I set my pen down and regard him for a moment. He’s a squat man with a balding buzz cut and doughy cheeks. He’s wearing khaki shorts and a Hawaiian shirt sprinkled with powdered sugar.
“Mr. Hoffman. Pete. Your employer, my firm’s client, EnerGreen Energy, is the defendant in a lawsuit. A multibillion-dollar lawsuit. You are aware of this, correct?”
“EnerGreen Energy isn’t my employer per se,” he says. “I work for a subsidiary.”
“Fine. But you know that there’s a case arising from the collapse of the Deepwater Discovery oil platform in the Gulf of Mexico two years ago. You know that the plaintiffs—residents of the coastline of Louisiana and Mississippi—are seeking twenty billion dollars in damages from EnerGreen for injury to the environment, loss of tourism, medical expenses, loss of their livelihoods. Right?”
“Of course,” he says.
“Good,” I say. “Right now, we’re in what’s called the discovery phase of the lawsuit, when the parties gather information from each other. The plaintiffs are looking for evidence to prove their claims, and we, EnerGreen, are looking for evidence we can use to defend ourselves.
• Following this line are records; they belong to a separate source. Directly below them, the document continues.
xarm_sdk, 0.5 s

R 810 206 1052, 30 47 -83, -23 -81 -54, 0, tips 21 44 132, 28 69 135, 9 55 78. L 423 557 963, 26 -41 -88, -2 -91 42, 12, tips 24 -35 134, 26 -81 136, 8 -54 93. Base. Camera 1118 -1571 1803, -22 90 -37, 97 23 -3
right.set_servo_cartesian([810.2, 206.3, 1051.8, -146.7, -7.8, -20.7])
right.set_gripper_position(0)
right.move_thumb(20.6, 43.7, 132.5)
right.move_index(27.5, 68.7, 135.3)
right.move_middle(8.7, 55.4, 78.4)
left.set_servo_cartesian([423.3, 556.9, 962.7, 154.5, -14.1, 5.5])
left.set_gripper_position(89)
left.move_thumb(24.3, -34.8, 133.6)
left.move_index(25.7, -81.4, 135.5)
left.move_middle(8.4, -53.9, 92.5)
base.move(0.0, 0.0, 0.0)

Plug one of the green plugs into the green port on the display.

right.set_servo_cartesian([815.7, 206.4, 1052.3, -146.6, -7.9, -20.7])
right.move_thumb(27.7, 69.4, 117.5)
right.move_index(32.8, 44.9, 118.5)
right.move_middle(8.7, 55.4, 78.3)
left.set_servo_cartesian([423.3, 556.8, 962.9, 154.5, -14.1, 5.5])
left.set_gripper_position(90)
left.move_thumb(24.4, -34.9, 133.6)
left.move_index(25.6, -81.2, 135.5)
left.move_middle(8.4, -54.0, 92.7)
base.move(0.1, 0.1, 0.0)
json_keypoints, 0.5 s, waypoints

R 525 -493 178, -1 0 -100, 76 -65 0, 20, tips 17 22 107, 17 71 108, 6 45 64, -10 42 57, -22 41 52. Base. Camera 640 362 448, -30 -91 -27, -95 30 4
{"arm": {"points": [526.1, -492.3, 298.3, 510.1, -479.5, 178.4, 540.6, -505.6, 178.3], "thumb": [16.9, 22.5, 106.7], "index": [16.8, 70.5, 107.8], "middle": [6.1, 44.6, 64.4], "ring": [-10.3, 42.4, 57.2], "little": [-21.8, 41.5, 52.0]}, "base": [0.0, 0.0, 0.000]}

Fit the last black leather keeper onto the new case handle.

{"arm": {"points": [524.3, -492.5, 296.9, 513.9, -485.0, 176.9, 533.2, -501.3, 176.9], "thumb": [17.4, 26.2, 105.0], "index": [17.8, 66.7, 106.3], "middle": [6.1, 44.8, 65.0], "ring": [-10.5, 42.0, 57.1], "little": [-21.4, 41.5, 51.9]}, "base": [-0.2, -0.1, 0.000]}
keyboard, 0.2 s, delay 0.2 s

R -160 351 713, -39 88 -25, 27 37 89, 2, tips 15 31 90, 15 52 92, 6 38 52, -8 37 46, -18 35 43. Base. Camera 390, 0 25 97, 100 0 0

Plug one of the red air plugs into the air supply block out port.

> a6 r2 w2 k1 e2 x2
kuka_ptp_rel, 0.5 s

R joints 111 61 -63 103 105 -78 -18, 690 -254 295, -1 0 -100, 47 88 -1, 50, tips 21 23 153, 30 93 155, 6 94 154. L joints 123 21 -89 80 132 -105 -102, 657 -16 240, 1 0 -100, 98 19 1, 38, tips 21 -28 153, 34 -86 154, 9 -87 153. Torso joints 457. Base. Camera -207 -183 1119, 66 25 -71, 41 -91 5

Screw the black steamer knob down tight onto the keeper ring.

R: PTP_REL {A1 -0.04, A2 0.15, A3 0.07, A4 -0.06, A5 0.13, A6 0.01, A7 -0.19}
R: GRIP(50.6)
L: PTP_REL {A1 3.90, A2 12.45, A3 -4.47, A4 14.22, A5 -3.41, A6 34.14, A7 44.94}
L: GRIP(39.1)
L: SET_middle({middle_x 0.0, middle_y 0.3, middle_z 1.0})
The plaintiffs asked EnerGreen for a lot of documents, some of which we gave them. Now they want to ask questions of the people they think may have knowledge of the matters in dispute.”
“Right,” Pete says. “Like an interview.”
“Pete,” I say sharply. “This is not just some interview. This is legally binding testimony. You’re going to be sworn in by an officer of the court. That means that if you do not tell the truth, you’re committing perjury. You could go to jail.”
At last he looks worried.
“The plaintiffs’ lawyer is going to ask you questions. He’s not Matt Lauer. He’s not Jon Stewart. He’s a trained interrogator who’s going to wring as much information out of you as he possibly can. He’s also going to try to make you look like a bad guy. Like a liar and a scumbag. He’s going to make you out to be a key player in the worst environmental disaster ever to hit the Gulf of Mexico.”
He’s gone pale. “I’m an accountant! I had nothing to do with the spill!”
“He doesn’t care, Pete! His job is to make you look bad. During the deposition, the plaintiffs’ lawyer can ask you whatever he wants. There’s no judge there to stop him. The attorney defending you can object, but that’s a legal formality—it doesn’t stop the questions. Unless the plaintiffs ask about something privileged—communications between you and your lawyer—you have to answer.”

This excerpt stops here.